As they walked into the ambulatory surgery center in Scottsdale Bobbi Jean wasn’t worried at all. She and her husband arrived from South Carolina early and came by to check out the facility and meet the nursing staff the day before. After consulting with the orthopedic surgeon and anesthetist on the day of surgery she was given a sedative, then taken into the operating room. She vaguely remembers sitting on the edge of the bed to have her spinal anesthetic.
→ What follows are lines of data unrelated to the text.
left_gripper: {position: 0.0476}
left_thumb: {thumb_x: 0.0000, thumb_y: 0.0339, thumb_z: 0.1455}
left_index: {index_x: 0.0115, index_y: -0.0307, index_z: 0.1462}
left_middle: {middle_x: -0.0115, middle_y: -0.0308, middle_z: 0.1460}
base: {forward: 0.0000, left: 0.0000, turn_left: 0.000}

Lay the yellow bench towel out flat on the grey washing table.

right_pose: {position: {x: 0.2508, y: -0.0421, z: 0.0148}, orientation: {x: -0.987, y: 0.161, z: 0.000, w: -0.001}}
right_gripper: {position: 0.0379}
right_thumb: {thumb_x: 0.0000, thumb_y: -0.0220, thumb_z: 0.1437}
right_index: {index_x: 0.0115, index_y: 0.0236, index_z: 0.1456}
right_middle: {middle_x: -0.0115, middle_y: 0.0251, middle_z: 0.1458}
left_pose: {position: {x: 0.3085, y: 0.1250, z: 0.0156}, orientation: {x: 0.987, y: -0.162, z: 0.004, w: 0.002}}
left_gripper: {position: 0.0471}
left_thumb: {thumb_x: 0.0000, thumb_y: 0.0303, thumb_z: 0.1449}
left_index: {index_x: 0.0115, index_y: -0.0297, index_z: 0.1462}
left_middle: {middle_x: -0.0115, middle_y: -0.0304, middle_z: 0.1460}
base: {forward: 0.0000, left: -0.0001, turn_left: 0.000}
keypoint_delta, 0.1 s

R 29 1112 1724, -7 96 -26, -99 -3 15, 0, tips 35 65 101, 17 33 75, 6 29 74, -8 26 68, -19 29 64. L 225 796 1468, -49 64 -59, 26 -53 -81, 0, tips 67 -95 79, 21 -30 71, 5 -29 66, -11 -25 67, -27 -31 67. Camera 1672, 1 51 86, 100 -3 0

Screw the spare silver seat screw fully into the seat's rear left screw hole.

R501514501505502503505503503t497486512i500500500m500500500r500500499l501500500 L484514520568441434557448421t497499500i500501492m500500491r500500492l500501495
She doesn’t remember any part of the surgery but reports absolutely no pain. The hip replacement surgery took less than an hour.

 

The next thing she knew she opened her eyes in the recovery room. A half-hour later she was walking with a walker in the recovery area. A half-hour after that she walked out of the surgery center in no pain. In the hotel room that night she slept on her back. She has never had to sleep with a pillow between her knees. When she awoke the next day she was sore and decided to try the Percocet medication her surgeon prescribed. The medicine was worse than the discomfort from the surgery. She decided to rest and take Tylenol if she needed it. The pain was well controlled with Tylenol from there on out.

 

Bobbi Jean felt she could walk normally a day or two after the SuperPATH hip replacement surgery, but her husband insisted she uses a walker in the hotel. Better safe than sorry. A week later she saw her surgeon and was given the green light to fly home to South Carolina. Bobbi Jean’s driveway is ¼ mile. She began walking more every day. By the end of the second week, even her husband agreed she didn’t need the walker. By the end of the third week, she could walk the driveway twice without any pain or difficulty.

 

Four weeks after her minimally invasive hip replacement surgery Bobbi Jean climbed out of the sea off the coast of the island of Tobago. She and her husband loved diving the coral reefs. She was amazed at how strong and reliable her hip felt on the ladder of the boat, despite the weight of the SCUBA tank on her back. When they weren’t out diving the couple hiked extensively through the jungle. She considered the hiking to be the best therapy. Bobbi Jean is now six months after surgery and she and her husband have gone water skiing many times. That’s what having no restrictions means. “I may be old,” she says, “but I’m not done.” Not hardly. She and her husband are having the time of their lives.